Напрасно я пытаюсь сдержать слезы. И вот я плачу. Госпожа Ким протягивает мне бумажную салфетку. Вытерев мокрые щеки, я вдруг понимаю, что не плакала очень давно.
Когда я успокаиваюсь, госпожа Ким снова надевает очки и возвращается к первой странице маминого дневника.
— Судя по ровному почерку, — говорит она, — ваша мама была образованной женщиной?
— В Корее она преподавала в колледже для девочек, — отвечаю я.
— Преподавала? Почему же тогда она уехала в другую страну?
— Они с братом участвовали в движении за независимость, и их преследовали японские власти.
— Выходит, ваша мать и ее брат — национальные герои. Как нелепо! И вы даже не можете сказать об этом своим близким.

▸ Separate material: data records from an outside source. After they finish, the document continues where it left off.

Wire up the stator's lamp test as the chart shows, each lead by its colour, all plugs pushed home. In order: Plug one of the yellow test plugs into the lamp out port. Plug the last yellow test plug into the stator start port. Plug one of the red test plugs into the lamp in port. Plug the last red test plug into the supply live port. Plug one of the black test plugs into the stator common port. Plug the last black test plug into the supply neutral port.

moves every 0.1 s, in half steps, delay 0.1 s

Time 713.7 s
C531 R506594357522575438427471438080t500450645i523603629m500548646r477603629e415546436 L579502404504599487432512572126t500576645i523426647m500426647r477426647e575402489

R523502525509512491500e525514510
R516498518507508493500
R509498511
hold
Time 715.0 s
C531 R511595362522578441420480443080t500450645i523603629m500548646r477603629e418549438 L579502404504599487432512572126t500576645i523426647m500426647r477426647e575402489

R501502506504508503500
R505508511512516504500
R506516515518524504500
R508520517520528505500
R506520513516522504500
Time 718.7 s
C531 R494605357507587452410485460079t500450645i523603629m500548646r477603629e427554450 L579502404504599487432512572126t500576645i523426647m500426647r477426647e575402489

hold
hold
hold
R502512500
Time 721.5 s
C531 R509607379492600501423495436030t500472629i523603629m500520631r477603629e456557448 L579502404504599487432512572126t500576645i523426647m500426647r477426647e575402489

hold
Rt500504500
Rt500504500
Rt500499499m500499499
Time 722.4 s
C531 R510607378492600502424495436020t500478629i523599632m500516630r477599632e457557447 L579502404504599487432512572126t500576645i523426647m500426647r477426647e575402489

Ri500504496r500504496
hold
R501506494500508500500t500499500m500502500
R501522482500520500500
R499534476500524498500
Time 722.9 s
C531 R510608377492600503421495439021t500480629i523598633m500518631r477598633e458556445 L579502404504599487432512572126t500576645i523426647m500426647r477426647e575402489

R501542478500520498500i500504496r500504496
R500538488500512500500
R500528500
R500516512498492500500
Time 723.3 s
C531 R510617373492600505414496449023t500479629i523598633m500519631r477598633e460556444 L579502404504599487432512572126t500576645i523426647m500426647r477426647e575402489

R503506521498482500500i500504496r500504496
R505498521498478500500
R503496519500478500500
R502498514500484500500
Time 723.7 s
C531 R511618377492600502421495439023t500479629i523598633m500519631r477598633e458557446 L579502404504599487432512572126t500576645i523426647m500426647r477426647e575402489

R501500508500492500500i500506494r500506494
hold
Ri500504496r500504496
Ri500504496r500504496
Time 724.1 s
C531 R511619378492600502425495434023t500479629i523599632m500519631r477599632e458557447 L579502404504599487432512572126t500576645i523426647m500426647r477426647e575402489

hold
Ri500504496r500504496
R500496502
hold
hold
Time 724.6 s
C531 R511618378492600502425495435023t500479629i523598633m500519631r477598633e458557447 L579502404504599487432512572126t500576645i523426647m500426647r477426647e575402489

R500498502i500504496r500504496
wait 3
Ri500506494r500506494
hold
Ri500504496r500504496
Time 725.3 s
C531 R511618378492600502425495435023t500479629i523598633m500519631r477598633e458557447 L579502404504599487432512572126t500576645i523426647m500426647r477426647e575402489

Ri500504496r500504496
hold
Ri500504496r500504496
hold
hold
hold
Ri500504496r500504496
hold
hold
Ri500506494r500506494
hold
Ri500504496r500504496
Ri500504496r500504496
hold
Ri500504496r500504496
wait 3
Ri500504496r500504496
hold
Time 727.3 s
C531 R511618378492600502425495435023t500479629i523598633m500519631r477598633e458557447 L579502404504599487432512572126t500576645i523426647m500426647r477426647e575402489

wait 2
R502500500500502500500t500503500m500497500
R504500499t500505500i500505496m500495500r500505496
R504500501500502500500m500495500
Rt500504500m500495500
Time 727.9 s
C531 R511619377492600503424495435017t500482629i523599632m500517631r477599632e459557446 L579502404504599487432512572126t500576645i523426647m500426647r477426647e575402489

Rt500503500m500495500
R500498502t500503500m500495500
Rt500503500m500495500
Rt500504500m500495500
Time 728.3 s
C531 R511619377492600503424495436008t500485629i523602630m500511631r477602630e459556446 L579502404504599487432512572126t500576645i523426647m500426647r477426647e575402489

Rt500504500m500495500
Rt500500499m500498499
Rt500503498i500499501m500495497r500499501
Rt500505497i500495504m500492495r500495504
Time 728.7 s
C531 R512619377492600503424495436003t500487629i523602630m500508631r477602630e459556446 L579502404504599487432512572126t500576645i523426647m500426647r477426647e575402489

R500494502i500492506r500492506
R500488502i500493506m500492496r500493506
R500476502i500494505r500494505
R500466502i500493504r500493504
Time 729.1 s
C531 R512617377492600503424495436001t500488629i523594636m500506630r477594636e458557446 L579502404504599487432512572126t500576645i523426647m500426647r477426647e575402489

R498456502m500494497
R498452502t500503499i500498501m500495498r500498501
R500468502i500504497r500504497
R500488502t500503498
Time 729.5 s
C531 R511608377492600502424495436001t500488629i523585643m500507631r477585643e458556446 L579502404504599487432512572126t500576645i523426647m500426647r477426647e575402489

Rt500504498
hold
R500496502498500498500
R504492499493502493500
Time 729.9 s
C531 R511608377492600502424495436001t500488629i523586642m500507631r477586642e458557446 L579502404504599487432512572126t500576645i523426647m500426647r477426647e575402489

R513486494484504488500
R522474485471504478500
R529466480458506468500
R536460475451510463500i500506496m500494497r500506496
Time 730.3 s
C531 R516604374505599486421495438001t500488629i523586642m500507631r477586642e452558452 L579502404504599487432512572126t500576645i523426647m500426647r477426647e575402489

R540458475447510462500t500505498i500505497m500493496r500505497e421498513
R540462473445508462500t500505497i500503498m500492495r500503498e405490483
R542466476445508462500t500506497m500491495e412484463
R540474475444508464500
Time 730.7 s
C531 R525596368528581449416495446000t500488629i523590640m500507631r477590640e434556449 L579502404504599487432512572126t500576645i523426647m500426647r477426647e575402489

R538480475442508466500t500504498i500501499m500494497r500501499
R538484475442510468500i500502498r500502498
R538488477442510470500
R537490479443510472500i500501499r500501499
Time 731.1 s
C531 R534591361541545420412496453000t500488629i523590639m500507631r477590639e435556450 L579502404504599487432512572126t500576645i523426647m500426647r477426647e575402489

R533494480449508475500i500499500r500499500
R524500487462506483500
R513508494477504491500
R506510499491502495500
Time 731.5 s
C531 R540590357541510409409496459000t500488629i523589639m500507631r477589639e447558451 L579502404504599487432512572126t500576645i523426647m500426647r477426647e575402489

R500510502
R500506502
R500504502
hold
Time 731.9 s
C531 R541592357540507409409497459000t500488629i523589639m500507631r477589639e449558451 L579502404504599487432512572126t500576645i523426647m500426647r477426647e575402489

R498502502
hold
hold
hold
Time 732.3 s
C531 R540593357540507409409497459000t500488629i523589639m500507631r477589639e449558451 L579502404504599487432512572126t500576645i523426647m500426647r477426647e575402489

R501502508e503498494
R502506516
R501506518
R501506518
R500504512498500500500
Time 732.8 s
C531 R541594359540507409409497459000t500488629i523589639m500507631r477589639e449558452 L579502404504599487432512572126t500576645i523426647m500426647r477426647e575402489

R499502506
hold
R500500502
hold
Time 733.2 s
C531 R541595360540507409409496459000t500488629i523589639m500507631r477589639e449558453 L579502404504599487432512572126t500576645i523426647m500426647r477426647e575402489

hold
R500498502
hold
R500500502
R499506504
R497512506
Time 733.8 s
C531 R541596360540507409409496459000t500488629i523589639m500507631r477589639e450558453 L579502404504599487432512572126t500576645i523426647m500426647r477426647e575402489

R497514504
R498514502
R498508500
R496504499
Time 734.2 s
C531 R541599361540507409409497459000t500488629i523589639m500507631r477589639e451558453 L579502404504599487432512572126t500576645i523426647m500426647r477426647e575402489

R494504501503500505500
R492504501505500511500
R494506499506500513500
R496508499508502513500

Госпожа Ким начинает читать дневник и переводить мне написанное. Я слушаю, закрыв глаза. Мама записывала все события, касавшиеся жизни корейцев, с которыми ее сталкивала судьба. Она делала записи нерегулярно, пропуская по нескольку дней, а иногда целые недели. Похоже, она отправляла все эти сведения в Корею, где ее товарищи продолжали бороться за независимость. Про меня мама не писала ничего. В дневнике ни разу не встречается ни мое имя, ни имя ее брата.
Прочитав дневник до середины, госпожа Ким говорит:
— Это очень ценный документ для корейской истории.
Я молчу. Она продолжает читать. Скоро будут записи про землетрясение. Стараюсь не пропускать ни слова. Когда госпожа Ким произносит дату «первое сентября 1923 года», по спине у меня пробегает озноб. Мама рассказала обо всем, что произошло в тот день. «Когда только она успела сделать записи?» Пытаюсь вспомнить. Должно быть, на холме, пока я спала у нее на коленях.